The Land of Invasion
But opulence, salubrity, and luxuriance of production belonged to the site of the land of Israel. It lay central between the richest regions of the world. It was the natural road of the traffic of India with the west; that traffic which raised Tyre and Sidon from rocks and shallows on a fragment of the shore of Judea into magnificent cities, and which was yet to raise into political power and unrivaled wealth the rocks and shallows of the remotest shore of the Mediterranean. Our mountain ranges tempered the hot winds from the wilderness. The sea cooled the summer heats with the living breeze, and tempered the chill of winter. Our fields teemed with perpetual fruits and flowers.

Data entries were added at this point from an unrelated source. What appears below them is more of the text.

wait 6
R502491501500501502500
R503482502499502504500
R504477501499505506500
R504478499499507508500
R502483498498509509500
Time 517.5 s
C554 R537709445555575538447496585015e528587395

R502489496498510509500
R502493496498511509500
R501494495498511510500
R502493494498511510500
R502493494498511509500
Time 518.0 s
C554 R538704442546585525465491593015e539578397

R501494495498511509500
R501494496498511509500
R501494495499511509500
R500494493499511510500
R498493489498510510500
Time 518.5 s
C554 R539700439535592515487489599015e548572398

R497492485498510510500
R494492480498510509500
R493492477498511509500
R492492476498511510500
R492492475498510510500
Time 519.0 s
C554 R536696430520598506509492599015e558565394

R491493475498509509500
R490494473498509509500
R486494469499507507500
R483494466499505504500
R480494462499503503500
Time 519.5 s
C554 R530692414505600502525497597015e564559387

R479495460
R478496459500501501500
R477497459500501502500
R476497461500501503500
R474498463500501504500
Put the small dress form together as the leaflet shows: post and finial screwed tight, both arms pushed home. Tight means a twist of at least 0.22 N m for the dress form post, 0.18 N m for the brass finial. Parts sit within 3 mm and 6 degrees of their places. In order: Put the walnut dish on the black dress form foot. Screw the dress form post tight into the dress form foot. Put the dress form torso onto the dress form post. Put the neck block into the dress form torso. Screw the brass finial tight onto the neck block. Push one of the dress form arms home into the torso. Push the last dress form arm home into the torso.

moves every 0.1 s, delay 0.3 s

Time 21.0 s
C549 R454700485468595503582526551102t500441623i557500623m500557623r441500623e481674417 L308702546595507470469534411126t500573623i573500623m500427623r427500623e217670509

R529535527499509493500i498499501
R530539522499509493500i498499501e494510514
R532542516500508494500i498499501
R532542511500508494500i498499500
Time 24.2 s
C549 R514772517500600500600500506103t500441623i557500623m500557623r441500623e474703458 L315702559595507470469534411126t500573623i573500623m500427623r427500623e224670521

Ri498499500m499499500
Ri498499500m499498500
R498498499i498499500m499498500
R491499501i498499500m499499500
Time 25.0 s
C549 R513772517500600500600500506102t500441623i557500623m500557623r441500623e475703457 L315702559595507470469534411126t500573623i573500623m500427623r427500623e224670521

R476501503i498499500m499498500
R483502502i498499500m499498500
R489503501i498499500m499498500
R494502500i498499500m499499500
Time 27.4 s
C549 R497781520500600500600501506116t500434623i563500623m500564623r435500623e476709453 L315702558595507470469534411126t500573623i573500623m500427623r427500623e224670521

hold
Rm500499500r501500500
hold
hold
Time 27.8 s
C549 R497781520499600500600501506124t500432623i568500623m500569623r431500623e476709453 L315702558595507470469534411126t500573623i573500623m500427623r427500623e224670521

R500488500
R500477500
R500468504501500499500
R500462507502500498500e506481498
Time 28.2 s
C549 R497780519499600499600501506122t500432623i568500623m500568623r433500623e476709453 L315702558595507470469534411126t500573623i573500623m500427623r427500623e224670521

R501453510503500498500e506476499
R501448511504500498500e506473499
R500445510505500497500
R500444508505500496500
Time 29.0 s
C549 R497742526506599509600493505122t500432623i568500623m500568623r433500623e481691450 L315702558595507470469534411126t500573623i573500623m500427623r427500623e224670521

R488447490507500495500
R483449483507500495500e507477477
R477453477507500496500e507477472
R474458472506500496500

The extent of the land, tho narrow, when contrasted with the surrounding kingdoms, was yet not to be measured by its lineal boundaries;[18] a country intersected everywhere by chains of hills capable of cultivation to the summit, alike multiplies its surface and varies its climate. We had at the foot of the hill the products of the torrid zone; on its side those of the temperate; on its summit the robust vegetation of the north. The ascending circles of the orange-grove, the vineyard, and the forest covered it with perpetual beauty.
This scene of matchless productiveness is fair and fertile no more. For ages before my eyes opened on the land of my fathers the national misfortunes had impaired its original loveliness. The schism of the tribes, the ravages of successive invaders, and still more, the continued presence of the idolater and the alien in the heart of the land, turned large portions of it into desert. The final fall almost destroyed the traces of its fruitfulness. What can be demanded from the soil lorded over by the tyranny of the Moslem, stripped of its population, and given up to the mendicant, the monk, and the robber?